Tous se sentent investis d’une mission qu’ils se donnent par dévouement pour autrui : Gil Blas libère une jeune femme ; d’Artagnan, plein de « générosité », veut sauvegarder l’honneur des mousquetaires ; Jean Valjean sauve Marius ; Katow allège la panique des deux jeunes gens.

Parmi ces héros, Jean Valjean et Katow ont une stature qui dépasse l’humain, chargée d’une valeur symbolique, ce que suggèrent les termes mélioratifs (« générosité », « inouïe ») et les mots du champ lexical de la spiritualité et de la religion (« sauvé », « âme » deux fois chez Hugo, « déluge », « Dieu », « clarté », « fraternité », « résurrection »). Les images les transfigurent quasiment en saints : Jean Valjean est comparé à une « mère » qui sauve son « enfant » du déluge ; l’ampoule de cyanure est « le plus grand don qu[e Katow] eût jamais fait » ; le terme « résurrection », précédé de l’interjection propre à la prière « ô », fait de lui une figure christique.

III. Les ressources du roman pour mettre en valeur les personnages principaux

C’est non seulement leur comportement qui met en valeur ces personnages, mais aussi les réactions qu’ils suscitent chez les autres personnages (compassion et aveuglement des ennemis de Gil Blas, admiration des mousquetaires pour d’Artagnan, étreinte des mains chez Malraux). Les paroles de Gil Blas qui s’exhorte lui-même, parle à Léonarde ou à la « dame », les phrases déterminées de d’Artagnan révèlent aussi leur stature de héros.

Remarque

Un personnage de roman se dessine par son physique, son comportement, ses paroles, ses rapports avec les autres personnages, ce qu’en disent les autres personnages ou encore par les interventions du narrateur.

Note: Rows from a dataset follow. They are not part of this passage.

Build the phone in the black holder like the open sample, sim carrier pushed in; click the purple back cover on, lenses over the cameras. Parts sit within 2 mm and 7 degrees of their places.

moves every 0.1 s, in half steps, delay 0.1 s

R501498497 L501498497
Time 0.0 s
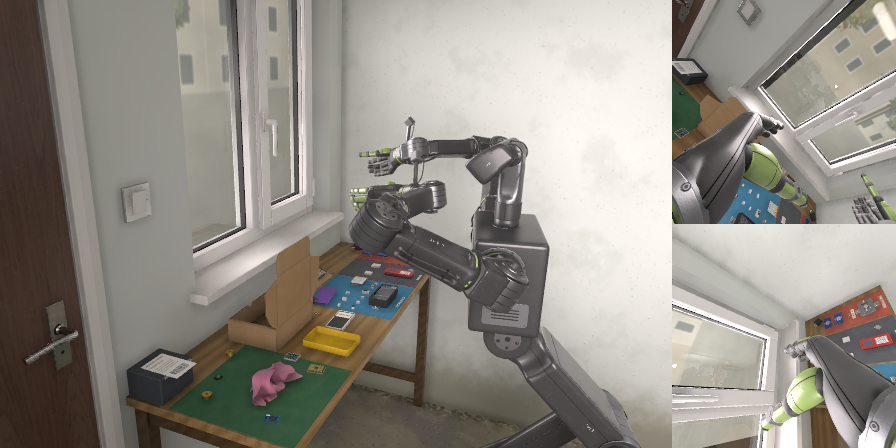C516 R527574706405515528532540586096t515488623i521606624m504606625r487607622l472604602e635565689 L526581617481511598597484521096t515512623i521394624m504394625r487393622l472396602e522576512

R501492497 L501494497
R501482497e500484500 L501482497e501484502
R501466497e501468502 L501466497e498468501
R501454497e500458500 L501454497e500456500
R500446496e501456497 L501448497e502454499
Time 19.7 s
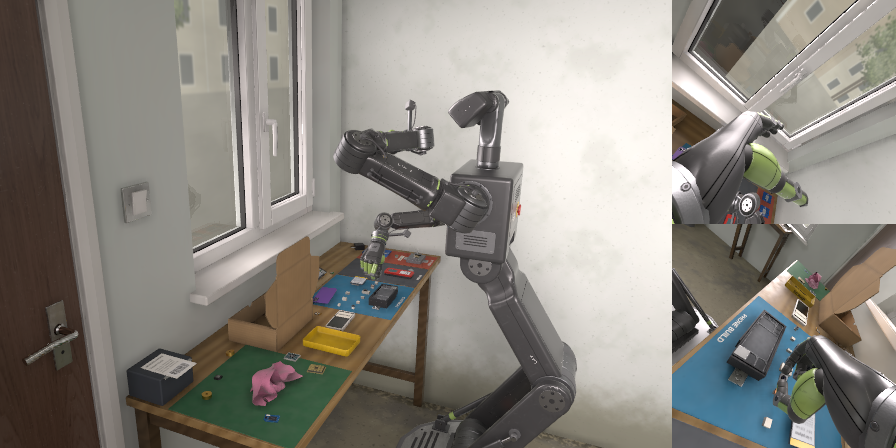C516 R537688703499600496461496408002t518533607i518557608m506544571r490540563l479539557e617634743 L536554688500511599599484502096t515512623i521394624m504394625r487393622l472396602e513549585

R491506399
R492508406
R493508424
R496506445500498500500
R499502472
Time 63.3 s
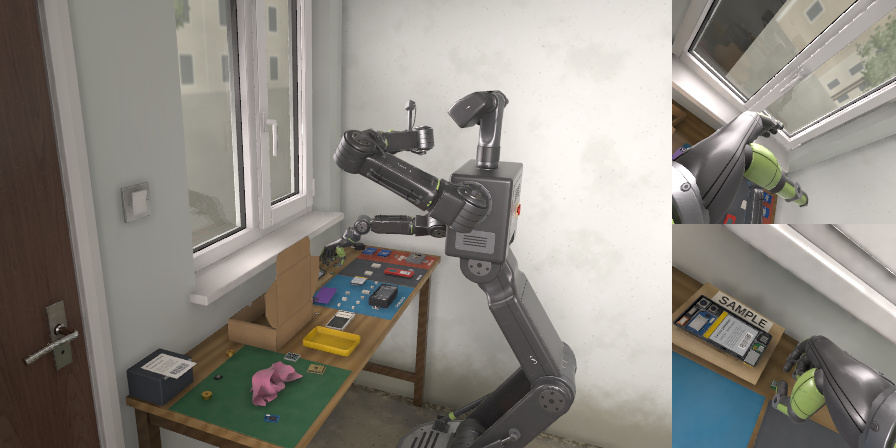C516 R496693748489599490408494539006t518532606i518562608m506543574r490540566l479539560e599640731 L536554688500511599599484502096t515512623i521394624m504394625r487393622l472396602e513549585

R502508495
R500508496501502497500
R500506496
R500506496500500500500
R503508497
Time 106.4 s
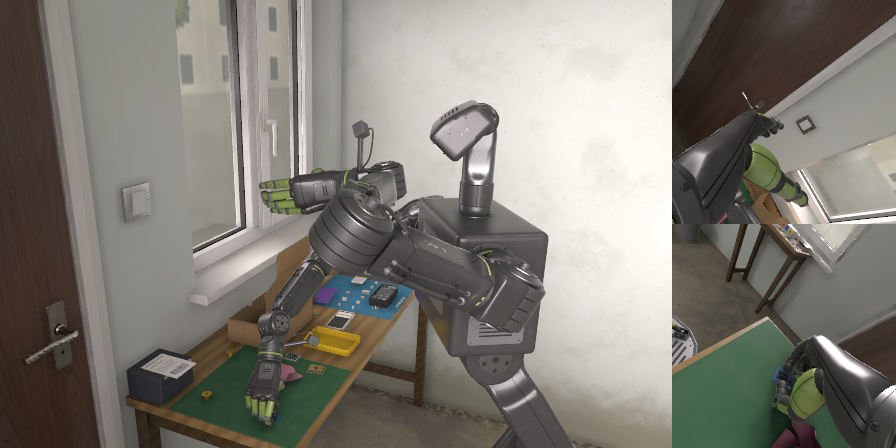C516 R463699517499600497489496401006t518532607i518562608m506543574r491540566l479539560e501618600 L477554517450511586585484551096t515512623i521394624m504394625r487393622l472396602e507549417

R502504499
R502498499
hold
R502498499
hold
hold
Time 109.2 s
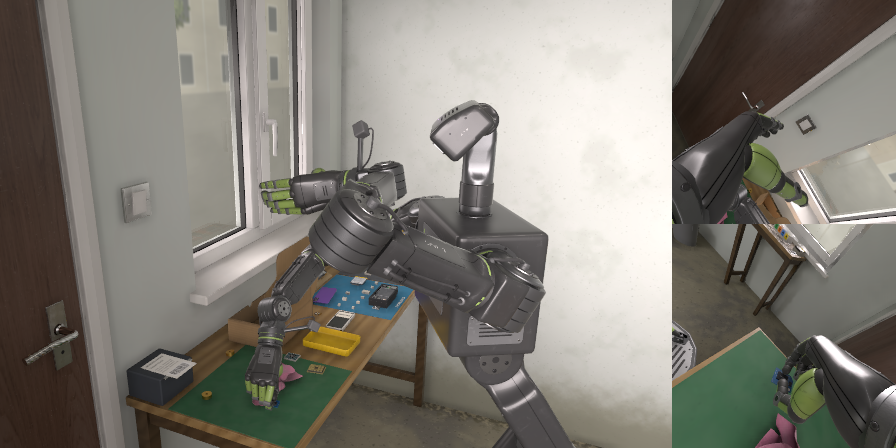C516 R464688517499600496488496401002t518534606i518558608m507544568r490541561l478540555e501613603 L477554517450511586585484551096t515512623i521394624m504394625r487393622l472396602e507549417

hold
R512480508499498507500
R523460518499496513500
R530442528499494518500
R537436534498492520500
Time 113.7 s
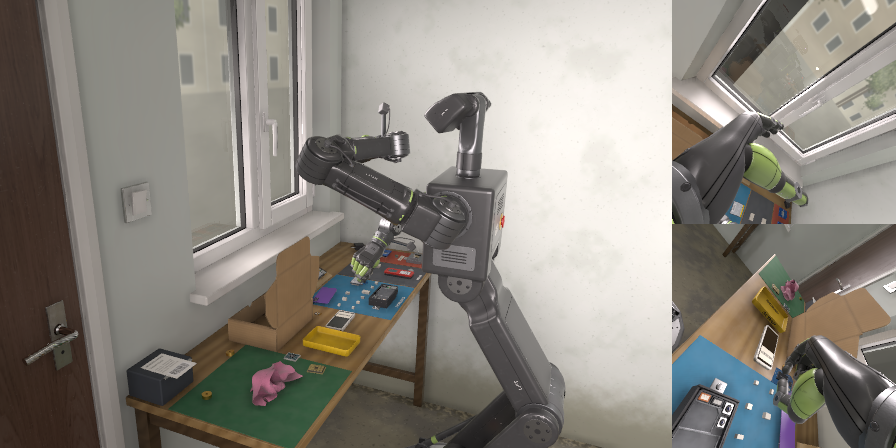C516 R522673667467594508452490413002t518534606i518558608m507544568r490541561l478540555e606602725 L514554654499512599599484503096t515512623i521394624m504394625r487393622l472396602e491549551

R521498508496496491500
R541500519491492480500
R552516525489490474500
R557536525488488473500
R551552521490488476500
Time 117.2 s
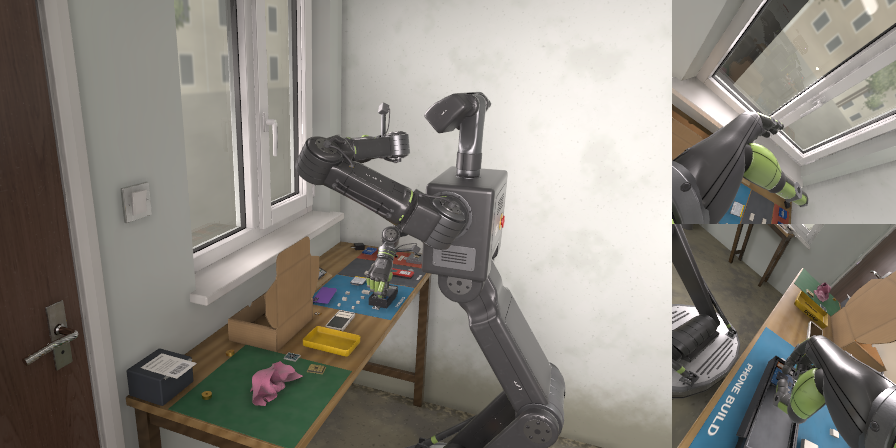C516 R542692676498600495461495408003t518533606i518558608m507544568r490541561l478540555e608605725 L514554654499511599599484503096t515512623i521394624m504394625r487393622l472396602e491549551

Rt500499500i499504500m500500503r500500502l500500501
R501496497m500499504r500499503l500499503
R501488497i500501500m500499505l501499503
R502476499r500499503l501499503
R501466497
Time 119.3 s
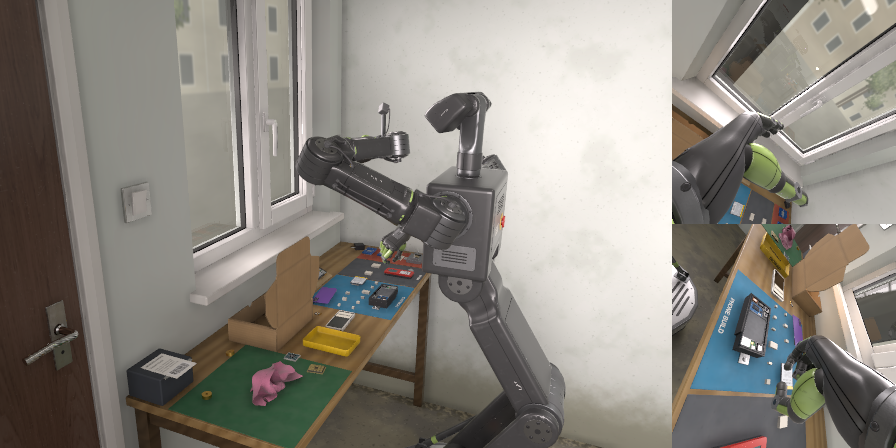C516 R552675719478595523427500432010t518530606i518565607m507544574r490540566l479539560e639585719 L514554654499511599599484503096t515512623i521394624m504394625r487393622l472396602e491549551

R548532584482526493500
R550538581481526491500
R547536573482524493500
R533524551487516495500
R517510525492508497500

Parfois, le narrateur intervient et juge : Gil Blas, personnage-narrateur, s’autoanalyse rétrospectivement (le récit est au passé : « je jouai si bien mon rôle ») ; dans Les Trois Mousquetaires le narrateur fait la « louange » de d’Artagnan.

Les auteurs du corpus font ainsi de leurs personnages de véritables « héros » de romans.